Integrating single-cell imaging and RNA sequencing datasets links differentiation and morphogenetic dynamics of human pancreatic endocrine progenitors

Basic helix-loop-helix genes, particularly proneural genes, are well-described triggers of cell differentiation, yet information on their dynamics is limited, notably in human development. Here, we focus on Neurogenin 3 (NEUROG3), which is crucial for pancreatic endocrine lineage initiation. By monitoring both NEUROG3 gene expression and protein in single cells using a knockin dual reporter in 2D and 3D models of human pancreas development, we show an approximately 2-fold slower expression of human NEUROG3 than that of the mouse.
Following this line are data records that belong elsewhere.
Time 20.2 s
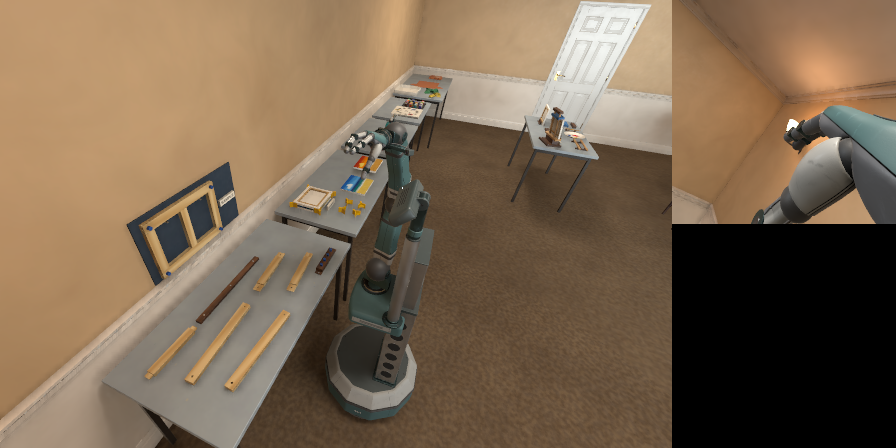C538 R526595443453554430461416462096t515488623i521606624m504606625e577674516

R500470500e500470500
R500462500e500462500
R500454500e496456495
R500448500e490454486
We observe heterogeneous peak levels of NEUROG3 expression and reveal through long-term live imaging that both low and high NEUROG3 peak levels can trigger differentiation into hormone-expressing cells. Based on fluorescence intensity, we statistically integrate single-cell transcriptome with dynamic behaviors of live cells and propose a data-mapping methodology applicable to other contexts. Using this methodology, we identify a role for KLK12 in motility at the onset of NEUROG3 expression.

Automated summary

This study investigates the dynamics of NEUROG3 gene expression in human pancreatic development. The researchers find that human NEUROG3 expression is approximately 2-fold slower than that of mice. They also observe heterogeneous peak levels of NEUROG3 expression and demonstrate that both low and high peak levels can trigger the differentiation of cells into hormone-expressing cells. By integrating single-cell transcriptome data with live cell imaging, they propose a data-mapping methodology applicable to other contexts and identify a role for KLK12 in motility at the onset of NEUROG3 expression.